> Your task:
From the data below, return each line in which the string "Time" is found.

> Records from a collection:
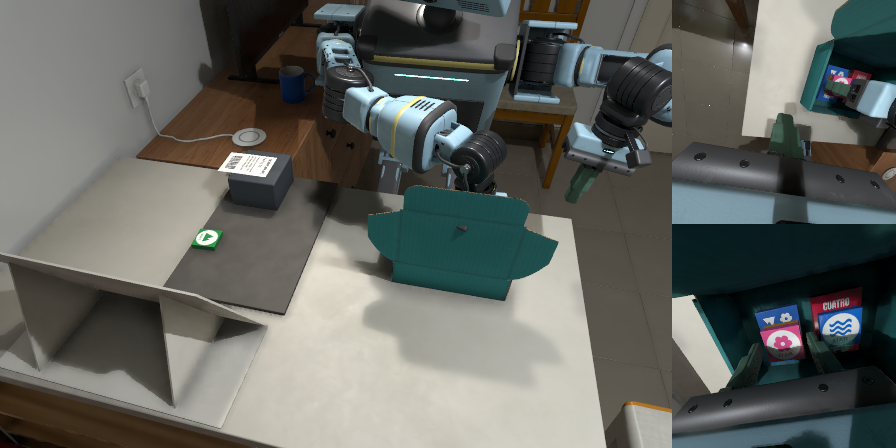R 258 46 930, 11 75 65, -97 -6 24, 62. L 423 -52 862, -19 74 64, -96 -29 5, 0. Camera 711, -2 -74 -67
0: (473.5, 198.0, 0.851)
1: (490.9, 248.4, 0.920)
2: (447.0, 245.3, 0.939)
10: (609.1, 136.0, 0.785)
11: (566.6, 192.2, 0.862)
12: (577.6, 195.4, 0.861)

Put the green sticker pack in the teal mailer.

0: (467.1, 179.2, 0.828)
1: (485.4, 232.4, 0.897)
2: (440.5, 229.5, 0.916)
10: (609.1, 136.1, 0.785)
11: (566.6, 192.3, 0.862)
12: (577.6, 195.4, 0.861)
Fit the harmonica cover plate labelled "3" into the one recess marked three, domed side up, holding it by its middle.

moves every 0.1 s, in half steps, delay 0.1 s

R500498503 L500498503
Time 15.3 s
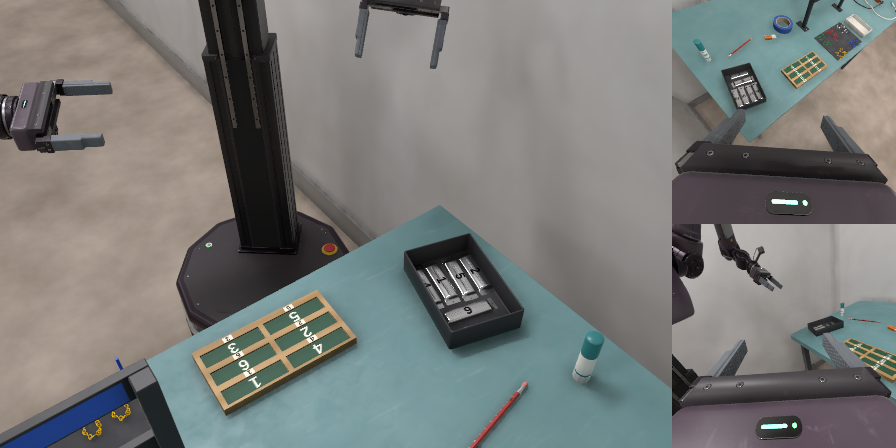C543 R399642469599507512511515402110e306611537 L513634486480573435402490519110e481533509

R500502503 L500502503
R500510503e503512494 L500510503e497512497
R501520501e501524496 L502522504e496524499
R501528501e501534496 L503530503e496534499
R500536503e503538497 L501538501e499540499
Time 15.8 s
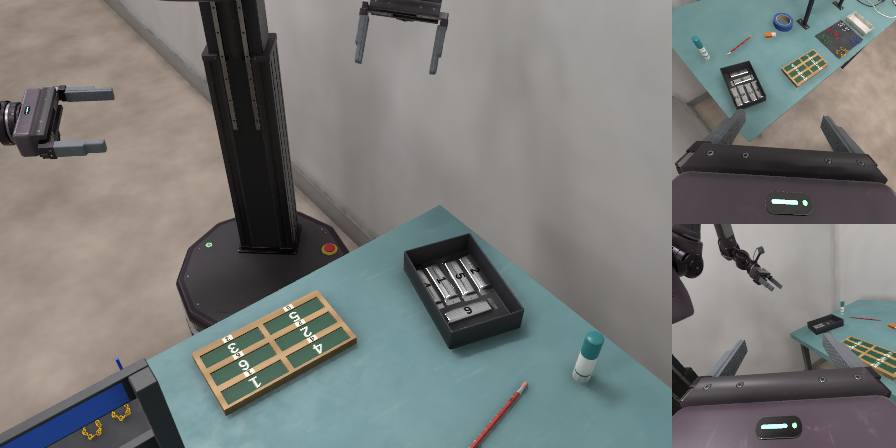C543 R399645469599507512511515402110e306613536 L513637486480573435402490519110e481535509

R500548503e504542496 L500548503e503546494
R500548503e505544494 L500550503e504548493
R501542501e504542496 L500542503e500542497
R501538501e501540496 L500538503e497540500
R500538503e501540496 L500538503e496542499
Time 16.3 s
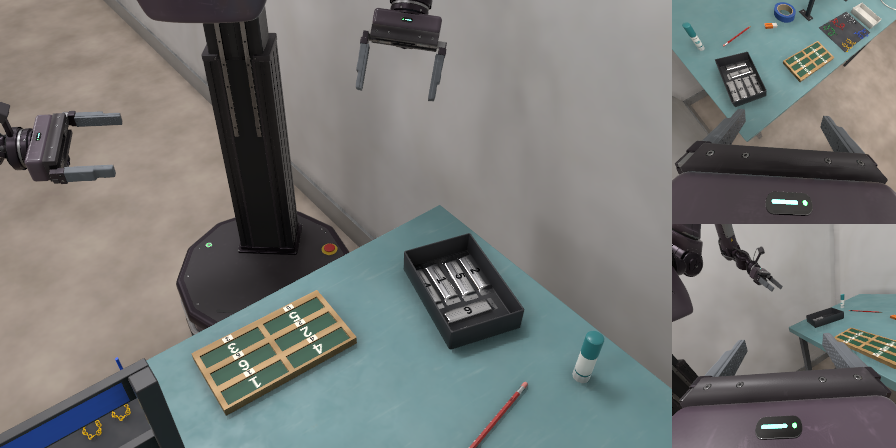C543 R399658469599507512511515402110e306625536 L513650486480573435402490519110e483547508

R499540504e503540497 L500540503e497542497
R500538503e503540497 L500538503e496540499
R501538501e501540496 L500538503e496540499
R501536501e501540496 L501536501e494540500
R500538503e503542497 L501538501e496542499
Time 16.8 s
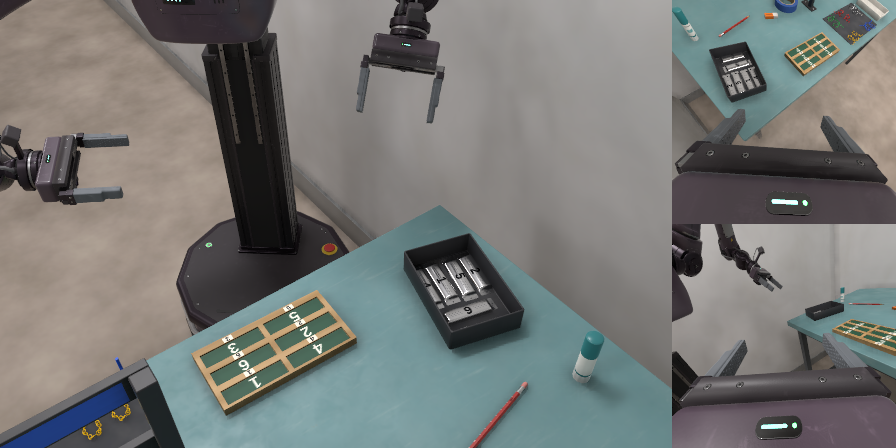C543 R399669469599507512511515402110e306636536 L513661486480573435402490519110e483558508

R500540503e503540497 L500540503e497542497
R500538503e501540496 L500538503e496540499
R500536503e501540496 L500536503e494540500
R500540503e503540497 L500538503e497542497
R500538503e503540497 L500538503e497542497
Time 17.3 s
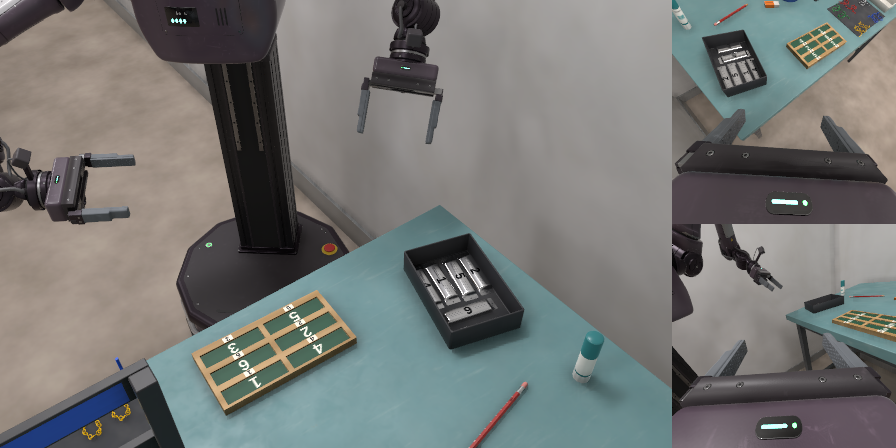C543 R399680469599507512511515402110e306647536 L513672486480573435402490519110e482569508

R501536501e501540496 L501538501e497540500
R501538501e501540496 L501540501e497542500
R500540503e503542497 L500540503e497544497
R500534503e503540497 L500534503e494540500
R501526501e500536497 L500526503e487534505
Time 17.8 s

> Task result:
Time 15.3 s
Time 15.8 s
Time 16.3 s
Time 16.8 s
Time 17.3 s
Time 17.8 s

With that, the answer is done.